When I did Fitness Genes last year, I learned that I have a saturated fat sensitivity, which means that I have to be much more careful about how much saturated fat I have than most other people. So despite being in a decent calorie range, eating this cookie would have a big impact on my goals because of how my body reacts to eating high amounts of saturated fat.

So I personally wouldn't eat this, but the macros do seem right for someone who is doing a more high fat, high protein diet like ketogenic diet.

When it comes to knowing what you're eating, my best advice would be to be mindful of the macronutrients, and making sure that nothing feels off balance.

For half a protein cookie in one serving, I'm personally fine with being within 150 to 200 calories, 4 to 8 grams of fat, 15 to 25 grams of carbs, and at least 8 grams of protein.

For an entire protein cookie in one serving, I'm personally fine with being within 200 to 300 calories, 8 to 12 grams of fat, 30 to 45 grams of carbs (with a significant amount being fiber), and at least 16 grams of protein.

Step 3:  Eat What Makes Sense, and Makes You Feel Satisfied

Overall, I really like to first decide how much of the cookie I would like to eat. Then I figure out what the calorie and macronutrient information would be for what I want to eat. Then I make modifications, if necessary (adding more or less based off of where I'm at for the calories/macros I've already consumed for the day).

So I'm not restrictive about what I eat. I don't tell myself I can't have something. I just really make sure I do my due diligence to understand what's in it, and eat an amount that allows me to satisfy my craving, but that doesn't compromise my health and fitness goals.

So just as a recap:

1. Be mindful of the marketing, and make sure you understand exactly how much you would need to eat to get the advertised nutritional benefits.

2. Double-check the macros to make sure that everything feels in balance.

3. And finally, eat an amount that allows you to satisfy your craving, but that doesn't compromise your health and fitness goals.

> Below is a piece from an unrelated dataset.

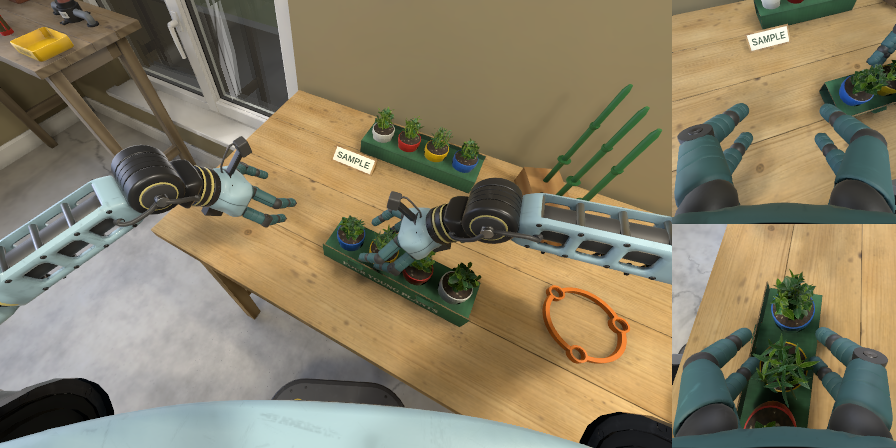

As far as protein cookie brands that I like to eat, I have to be honest and say that I haven't been impressed with most cookies I've seen.  But one that I found that kind of makes the cut are the Buff Bake cookies. I say kind of because they use coconut flour, and I hate the little remnants of coconut flakes that I feel in my teeth after I eat them. So I can't say I'll be eating them for long. But as far as macros, calories, and ingredients go, they are the only cookie brand that has been decent across the board (outside of a few marketing issues). But I try to only eat half in a serving unless I know that I am eating or that I have ate low-carb that day.